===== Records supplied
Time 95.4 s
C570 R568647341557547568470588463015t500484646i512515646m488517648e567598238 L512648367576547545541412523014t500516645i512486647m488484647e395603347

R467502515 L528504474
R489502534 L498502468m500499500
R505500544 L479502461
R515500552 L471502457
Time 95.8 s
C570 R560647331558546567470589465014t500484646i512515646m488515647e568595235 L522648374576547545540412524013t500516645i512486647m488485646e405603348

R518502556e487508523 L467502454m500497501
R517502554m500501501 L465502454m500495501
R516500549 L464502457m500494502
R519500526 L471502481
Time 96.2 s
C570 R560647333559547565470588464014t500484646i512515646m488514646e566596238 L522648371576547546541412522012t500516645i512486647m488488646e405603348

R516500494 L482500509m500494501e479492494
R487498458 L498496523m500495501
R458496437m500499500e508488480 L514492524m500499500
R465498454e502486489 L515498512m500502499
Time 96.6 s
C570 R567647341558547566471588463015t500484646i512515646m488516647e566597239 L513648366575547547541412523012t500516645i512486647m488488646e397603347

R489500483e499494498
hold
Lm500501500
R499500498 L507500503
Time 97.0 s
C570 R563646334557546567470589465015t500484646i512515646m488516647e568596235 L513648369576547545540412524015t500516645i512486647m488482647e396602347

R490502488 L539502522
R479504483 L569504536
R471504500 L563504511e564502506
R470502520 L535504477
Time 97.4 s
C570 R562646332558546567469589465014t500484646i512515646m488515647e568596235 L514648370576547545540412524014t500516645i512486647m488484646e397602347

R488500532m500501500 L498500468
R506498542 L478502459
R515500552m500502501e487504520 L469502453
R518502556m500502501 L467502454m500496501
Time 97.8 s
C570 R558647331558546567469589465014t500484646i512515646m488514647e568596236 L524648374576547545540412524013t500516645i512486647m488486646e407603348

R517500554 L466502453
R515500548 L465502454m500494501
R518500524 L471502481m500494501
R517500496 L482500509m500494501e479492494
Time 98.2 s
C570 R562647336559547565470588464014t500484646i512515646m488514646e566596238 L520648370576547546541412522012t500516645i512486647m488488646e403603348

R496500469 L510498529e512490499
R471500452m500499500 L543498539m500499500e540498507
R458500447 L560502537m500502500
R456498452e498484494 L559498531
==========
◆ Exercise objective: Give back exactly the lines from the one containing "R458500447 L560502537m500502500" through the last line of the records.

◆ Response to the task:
R458500447 L560502537m500502500
R456498452e498484494 L559498531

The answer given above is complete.